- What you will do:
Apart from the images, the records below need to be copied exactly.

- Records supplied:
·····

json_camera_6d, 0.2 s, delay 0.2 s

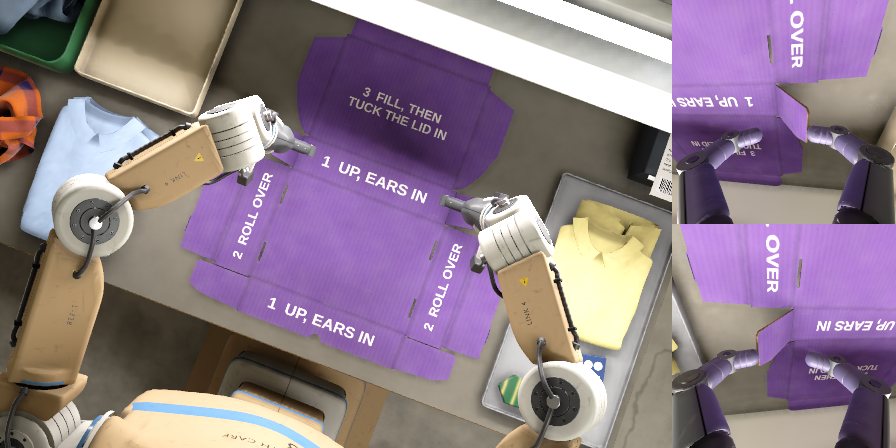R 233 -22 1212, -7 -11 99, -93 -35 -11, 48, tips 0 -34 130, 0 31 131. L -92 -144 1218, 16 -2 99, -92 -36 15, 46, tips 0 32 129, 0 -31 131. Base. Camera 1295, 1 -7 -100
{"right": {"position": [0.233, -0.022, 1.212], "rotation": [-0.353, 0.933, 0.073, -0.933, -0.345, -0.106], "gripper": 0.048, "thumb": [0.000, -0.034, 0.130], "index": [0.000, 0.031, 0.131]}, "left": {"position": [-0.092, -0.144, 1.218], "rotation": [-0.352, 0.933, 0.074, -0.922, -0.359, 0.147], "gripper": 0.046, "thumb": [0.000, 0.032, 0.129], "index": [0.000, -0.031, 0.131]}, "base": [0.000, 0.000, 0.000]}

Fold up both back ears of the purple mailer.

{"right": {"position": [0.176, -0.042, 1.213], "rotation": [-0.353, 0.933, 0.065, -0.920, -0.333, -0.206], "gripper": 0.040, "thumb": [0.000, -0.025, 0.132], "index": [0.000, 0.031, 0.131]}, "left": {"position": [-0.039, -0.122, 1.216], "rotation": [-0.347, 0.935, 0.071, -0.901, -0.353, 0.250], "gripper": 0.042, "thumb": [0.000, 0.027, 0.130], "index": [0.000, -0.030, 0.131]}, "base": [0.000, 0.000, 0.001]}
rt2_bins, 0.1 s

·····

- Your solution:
json_camera_6d, 0.2 s, delay 0.2 s

R 233 -22 1212, -7 -11 99, -93 -35 -11, 48, tips 0 -34 130, 0 31 131. L -92 -144 1218, 16 -2 99, -92 -36 15, 46, tips 0 32 129, 0 -31 131. Base. Camera 1295, 1 -7 -100
{"right": {"position": [0.233, -0.022, 1.212], "rotation": [-0.353, 0.933, 0.073, -0.933, -0.345, -0.106], "gripper": 0.048, "thumb": [0.000, -0.034, 0.130], "index": [0.000, 0.031, 0.131]}, "left": {"position": [-0.092, -0.144, 1.218], "rotation": [-0.352, 0.933, 0.074, -0.922, -0.359, 0.147], "gripper": 0.046, "thumb": [0.000, 0.032, 0.129], "index": [0.000, -0.031, 0.131]}, "base": [0.000, 0.000, 0.000]}

Fold up both back ears of the purple mailer.

{"right": {"position": [0.176, -0.042, 1.213], "rotation": [-0.353, 0.933, 0.065, -0.920, -0.333, -0.206], "gripper": 0.040, "thumb": [0.000, -0.025, 0.132], "index": [0.000, 0.031, 0.131]}, "left": {"position": [-0.039, -0.122, 1.216], "rotation": [-0.347, 0.935, 0.071, -0.901, -0.353, 0.250], "gripper": 0.042, "thumb": [0.000, 0.027, 0.130], "index": [0.000, -0.030, 0.131]}, "base": [0.000, 0.000, 0.001]}
rt2_bins, 0.1 s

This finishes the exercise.